I thought about that contrast between home and work and realized that I needed the disparateness, where vocation and avocation are complementary, both different in their natures. I thought of a physician-colleague who does woodworking in his spare time while another internist is an accomplished classical guitarist who has been spotted playing outside cafes in the evenings.

With the third infusion of the oolong, we tucked into bowlfuls of granola and saw the skies clearing, to reveal slivers of sunlight.




Recipe for Granola
(inspired by
Melissa Clark's recipe and Mark Bittman's recipe, both from the NYT)
Ingredients:
5 cups rolled oats (not instant nor quick-cooking)
1 cup whole almonds
1/4 cup brown sugar
1/4 cup honey
1 tsp ground cinnamon
Seeds from 10 hulled cardamon pods (use mortar and pestle)
1/4 tsp salt
2 Tbs olive oil
1 cup of dried currants
1. Preheat oven to 350 degrees. In a bowl, combine oats, almonds, sugar, cinnamon, cardamon seeds, salt. Add honey and olive oil, and with your hands, distribute them well into the dry mixture. Place the mixture on a sheet pan, which is lined with parchment paper. Bake for 30-35 minutes, with every 10 minutes, stirring the mixture and rotating the pan 180 degrees. Mixture should brown evenly.
2. Remove the granola from the oven and add the currants. Cool on rack, stirring once in a while until the granola reaches room temperature. Transfer to sealed container and store in fridge. It will keep indefinitely.






Tuesday, August 4, 2009

Bountiful


The moth flapped its wings against the screen of the kitchen window, drawing our black cat's attention. The latter jumped onto the wooden table, which abutted the window, his attention rapt by the fluttery wings, the tap-tap-tap they made against the screen. His paws set themselves squarely on the table's edge, his head moved ever so slightly as the moth went in and out of his field of vision. At the open window, I sipped White Peony, its white tea essence smooth and barely sweet in my mouth. Soon, our gray cat joined the party. More impetuous, she flailed her brindled paw impotently at the disappearing moth. The prospective prey now gone, both cats dispersed into the living room, jumping down with a thump.

The breeze rustled, drawing itself through the window, and I felt it against my cheeks. I heard the neighborhood kids, their voices occasionally breaking the silence. A garage door clanked open, and our neighbor's yellow Volkswagen Bug emerged. I waved to her as she sped by. It was already early afternoon, and I rose to prepare dinner.

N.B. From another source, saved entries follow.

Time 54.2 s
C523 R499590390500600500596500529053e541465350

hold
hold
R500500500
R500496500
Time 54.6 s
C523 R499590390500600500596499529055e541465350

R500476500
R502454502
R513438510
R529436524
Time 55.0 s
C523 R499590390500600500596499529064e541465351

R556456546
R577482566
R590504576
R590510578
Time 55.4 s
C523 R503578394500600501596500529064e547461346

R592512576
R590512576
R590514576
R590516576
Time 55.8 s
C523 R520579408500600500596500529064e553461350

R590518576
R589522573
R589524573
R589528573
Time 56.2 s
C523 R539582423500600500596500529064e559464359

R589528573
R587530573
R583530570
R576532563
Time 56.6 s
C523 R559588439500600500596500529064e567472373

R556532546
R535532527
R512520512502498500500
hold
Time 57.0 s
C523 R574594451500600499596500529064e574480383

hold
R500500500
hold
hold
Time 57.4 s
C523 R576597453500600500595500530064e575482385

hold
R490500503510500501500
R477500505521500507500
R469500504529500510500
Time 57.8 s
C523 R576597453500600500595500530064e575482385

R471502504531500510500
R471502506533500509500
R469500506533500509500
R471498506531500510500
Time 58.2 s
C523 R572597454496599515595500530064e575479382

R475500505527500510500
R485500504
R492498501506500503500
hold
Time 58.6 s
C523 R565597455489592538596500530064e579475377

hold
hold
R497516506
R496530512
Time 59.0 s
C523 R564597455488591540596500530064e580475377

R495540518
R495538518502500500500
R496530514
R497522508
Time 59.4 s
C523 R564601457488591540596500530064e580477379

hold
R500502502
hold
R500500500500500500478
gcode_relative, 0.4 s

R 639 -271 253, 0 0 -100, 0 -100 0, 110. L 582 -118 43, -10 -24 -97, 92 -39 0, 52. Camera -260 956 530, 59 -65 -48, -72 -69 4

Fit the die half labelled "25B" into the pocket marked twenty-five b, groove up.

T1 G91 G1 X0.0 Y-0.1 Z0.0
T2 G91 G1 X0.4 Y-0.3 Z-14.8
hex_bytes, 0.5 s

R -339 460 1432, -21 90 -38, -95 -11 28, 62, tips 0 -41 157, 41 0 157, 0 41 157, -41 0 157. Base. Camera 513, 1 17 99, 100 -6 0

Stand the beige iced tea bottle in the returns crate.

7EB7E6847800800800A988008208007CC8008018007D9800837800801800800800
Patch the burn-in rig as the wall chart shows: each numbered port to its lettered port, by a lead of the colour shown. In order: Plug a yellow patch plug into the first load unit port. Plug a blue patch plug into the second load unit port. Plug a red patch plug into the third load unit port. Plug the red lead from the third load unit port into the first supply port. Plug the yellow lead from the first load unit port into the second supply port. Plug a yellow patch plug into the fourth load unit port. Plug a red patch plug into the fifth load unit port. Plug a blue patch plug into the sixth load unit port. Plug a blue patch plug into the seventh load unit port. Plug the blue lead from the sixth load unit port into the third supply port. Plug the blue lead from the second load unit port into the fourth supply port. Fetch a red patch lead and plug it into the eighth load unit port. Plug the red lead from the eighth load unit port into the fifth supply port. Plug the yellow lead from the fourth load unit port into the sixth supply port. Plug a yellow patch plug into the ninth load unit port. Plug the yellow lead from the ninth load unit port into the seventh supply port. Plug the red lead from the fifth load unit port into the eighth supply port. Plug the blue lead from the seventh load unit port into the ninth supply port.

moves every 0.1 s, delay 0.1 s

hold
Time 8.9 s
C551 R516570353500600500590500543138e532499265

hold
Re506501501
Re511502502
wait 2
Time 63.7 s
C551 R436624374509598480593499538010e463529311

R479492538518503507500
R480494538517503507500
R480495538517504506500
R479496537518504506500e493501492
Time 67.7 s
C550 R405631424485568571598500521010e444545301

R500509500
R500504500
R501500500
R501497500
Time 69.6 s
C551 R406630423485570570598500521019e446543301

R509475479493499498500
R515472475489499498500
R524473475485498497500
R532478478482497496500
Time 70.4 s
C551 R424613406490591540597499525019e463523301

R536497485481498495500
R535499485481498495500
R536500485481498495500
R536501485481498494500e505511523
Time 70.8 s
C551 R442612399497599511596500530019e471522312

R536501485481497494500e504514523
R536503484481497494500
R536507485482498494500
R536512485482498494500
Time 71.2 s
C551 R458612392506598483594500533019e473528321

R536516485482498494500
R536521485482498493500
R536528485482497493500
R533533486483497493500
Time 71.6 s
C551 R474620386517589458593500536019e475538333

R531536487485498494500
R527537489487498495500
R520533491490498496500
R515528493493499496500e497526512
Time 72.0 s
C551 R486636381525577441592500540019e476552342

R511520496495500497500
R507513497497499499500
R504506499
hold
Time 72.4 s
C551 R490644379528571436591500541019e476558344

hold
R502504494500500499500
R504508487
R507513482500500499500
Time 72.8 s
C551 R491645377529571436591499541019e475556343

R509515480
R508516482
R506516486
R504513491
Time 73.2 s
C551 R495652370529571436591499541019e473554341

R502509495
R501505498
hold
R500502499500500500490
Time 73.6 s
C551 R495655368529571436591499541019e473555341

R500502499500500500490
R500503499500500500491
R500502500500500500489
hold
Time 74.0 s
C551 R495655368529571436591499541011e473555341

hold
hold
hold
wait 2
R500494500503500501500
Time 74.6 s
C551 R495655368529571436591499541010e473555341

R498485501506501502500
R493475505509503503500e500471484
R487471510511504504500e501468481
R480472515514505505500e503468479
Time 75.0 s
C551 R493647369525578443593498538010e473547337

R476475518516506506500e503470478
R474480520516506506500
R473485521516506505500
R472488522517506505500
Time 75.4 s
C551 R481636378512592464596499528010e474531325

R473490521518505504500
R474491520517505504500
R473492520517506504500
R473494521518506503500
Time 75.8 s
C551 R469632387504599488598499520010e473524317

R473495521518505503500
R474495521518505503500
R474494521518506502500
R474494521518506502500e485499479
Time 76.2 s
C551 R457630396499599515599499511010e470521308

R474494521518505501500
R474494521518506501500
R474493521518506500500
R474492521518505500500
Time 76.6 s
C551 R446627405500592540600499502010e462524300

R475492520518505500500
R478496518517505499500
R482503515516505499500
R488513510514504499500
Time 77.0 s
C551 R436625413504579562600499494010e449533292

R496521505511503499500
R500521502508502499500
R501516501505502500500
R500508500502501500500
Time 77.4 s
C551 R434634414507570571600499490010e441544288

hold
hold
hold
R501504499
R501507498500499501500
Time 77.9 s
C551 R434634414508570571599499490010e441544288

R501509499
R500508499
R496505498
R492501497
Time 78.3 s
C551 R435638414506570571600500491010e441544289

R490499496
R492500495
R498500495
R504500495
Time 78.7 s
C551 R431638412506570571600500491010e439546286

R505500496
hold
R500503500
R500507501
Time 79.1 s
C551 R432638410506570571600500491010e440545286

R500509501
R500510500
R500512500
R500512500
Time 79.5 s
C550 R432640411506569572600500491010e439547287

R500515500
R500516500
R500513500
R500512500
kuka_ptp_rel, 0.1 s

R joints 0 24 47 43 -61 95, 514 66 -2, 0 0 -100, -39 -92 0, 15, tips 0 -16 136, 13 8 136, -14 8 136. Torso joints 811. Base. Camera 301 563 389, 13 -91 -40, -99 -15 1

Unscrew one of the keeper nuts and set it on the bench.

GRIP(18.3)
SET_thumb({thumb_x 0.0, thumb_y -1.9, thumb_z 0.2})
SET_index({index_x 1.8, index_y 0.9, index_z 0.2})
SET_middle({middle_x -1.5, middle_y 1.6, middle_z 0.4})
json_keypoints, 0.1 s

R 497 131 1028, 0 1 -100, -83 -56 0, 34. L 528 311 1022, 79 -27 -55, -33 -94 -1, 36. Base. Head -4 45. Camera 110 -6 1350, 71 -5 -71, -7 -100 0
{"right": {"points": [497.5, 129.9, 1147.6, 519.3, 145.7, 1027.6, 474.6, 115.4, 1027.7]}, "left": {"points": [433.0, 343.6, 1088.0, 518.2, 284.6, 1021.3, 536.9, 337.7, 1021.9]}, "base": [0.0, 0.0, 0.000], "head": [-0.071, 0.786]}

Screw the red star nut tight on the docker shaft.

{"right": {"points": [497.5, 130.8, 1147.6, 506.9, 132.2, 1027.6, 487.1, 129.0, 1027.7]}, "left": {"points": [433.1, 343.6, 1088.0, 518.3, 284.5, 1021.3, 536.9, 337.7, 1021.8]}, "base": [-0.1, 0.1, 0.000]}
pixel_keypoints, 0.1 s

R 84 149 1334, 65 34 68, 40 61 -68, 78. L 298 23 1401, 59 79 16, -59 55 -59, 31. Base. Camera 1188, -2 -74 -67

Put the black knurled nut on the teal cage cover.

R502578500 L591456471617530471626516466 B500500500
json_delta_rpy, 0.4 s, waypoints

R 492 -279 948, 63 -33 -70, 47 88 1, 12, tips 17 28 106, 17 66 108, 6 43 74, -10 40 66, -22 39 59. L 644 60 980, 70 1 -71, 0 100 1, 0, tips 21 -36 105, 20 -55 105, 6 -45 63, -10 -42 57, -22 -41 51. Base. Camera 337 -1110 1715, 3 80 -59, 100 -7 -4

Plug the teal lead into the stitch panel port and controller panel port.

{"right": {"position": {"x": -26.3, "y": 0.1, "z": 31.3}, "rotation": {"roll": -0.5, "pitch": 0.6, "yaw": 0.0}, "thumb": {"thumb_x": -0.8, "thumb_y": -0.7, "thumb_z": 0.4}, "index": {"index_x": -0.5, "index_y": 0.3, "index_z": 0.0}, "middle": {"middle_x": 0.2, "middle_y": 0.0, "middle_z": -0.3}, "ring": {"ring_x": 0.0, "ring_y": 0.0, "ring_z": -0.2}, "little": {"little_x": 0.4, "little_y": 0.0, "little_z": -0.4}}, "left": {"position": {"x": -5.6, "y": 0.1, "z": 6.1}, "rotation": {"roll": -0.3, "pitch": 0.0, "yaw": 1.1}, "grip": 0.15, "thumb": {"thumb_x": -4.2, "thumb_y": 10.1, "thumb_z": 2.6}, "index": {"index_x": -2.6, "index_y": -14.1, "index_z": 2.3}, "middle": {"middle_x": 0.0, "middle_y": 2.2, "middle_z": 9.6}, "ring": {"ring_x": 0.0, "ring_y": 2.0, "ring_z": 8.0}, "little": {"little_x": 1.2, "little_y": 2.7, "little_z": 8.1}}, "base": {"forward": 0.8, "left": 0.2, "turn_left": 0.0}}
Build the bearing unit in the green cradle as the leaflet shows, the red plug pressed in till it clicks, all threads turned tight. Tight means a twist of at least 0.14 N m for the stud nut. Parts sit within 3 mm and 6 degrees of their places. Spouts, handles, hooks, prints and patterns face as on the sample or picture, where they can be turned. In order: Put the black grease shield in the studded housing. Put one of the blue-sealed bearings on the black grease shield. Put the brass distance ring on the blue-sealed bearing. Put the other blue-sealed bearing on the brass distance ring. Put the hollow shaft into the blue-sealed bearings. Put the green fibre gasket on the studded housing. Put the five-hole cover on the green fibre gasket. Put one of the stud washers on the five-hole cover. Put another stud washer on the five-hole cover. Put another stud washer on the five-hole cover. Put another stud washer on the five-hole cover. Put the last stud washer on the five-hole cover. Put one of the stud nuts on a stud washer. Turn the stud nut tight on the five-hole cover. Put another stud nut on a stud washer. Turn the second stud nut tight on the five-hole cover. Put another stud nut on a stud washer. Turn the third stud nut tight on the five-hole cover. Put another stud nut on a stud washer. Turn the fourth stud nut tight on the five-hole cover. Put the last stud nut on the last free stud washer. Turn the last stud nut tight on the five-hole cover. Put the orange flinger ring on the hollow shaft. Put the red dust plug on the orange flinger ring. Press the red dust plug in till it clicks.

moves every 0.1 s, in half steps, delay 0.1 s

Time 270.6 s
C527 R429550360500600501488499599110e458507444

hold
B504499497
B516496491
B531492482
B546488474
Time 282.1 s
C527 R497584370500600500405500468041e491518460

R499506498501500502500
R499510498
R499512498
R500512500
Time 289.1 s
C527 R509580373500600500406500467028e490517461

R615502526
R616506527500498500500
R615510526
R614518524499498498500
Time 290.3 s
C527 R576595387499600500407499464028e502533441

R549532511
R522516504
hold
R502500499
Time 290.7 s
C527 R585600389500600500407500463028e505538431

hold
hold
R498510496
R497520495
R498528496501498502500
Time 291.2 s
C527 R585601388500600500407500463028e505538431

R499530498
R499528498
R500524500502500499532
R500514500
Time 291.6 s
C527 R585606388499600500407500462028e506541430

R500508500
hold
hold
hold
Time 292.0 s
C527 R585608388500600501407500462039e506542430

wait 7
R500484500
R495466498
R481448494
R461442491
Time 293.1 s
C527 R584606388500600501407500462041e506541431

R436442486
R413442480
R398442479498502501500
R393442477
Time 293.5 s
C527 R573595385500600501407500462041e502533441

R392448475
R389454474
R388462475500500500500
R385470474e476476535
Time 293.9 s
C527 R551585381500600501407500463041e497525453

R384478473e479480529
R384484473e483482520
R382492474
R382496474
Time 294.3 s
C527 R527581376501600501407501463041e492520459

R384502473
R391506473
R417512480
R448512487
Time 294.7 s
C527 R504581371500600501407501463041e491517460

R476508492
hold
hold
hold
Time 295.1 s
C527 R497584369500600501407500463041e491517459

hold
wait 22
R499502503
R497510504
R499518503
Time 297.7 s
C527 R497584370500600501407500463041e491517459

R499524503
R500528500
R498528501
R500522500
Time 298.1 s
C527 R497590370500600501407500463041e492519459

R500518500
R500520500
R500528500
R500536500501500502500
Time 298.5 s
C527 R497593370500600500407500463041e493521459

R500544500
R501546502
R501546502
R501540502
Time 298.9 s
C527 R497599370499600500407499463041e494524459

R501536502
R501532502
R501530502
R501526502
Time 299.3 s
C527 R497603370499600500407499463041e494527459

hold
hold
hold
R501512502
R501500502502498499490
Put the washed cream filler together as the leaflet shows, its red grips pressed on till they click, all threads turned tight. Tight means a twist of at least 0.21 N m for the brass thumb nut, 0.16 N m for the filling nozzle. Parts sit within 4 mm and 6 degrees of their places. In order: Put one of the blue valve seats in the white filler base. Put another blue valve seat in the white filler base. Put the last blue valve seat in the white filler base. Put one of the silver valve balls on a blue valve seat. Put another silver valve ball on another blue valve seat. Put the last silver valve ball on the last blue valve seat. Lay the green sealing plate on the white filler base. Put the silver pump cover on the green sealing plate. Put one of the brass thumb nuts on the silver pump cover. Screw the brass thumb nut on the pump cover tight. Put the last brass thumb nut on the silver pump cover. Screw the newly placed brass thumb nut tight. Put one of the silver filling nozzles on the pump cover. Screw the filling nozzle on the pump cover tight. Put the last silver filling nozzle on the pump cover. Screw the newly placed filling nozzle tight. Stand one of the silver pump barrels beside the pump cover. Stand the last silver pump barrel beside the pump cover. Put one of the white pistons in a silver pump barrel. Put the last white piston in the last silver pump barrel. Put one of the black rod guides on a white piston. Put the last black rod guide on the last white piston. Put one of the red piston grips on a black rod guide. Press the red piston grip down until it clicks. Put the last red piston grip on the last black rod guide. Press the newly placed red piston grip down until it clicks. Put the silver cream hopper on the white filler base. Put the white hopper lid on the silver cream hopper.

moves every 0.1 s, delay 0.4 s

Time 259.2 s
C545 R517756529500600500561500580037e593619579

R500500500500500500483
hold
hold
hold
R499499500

Contents from our friends' CSA box sat waiting in the fridge. For a week, we would sample the bounty from a local farm, thanks to our friends, now traveling overseas. Beets with their chard-like leaves, mixed lettuces, along with giant cucumbers and a kohlrabi, packed our small fridge to its limit. I peered into the leafy thicket and pulled out my quarry: a tangled bunch of basil, still caked with soil, in a plastic bag. Its scent tingled my nostrils, and I set out to make pesto for dinner.

I washed the leaves, the dirt rinsed away in a thin, dark rivulet. I culled them, stemmed, now in a dark green mass and watched the varied-sized fronds whirred about in the blender, slicked with olive oil and headily aromatic with bits of chopped garlic.

We sat down to dinner, plates of steaming noodles topped with pesto sauce. I filled our cups with more White Peony -only mildly-caffeinating as it was now early evening. I thought of, in years past, going to the Saigon outdoors market with my mom. We passed vendors with their rickety tables, underneath canvas awnings. The tables groaned under the weight of piled-high produce and meat. Sights and smells pressed on me: flayed fish with silvery fins, a cage of squawking chickens, the rank smell of the abattoir from the dangling pigs on makeshift hooks. I held my mom's hand tightly as we walked through the din; vendors, shoppers, a leper with his outstretched stump of a limb, all in a blur.
Now, we sipped our tea and ate pasta with pesto in the fading light as clouds scudded by. The rich basil taste lingered long after we finished dinner.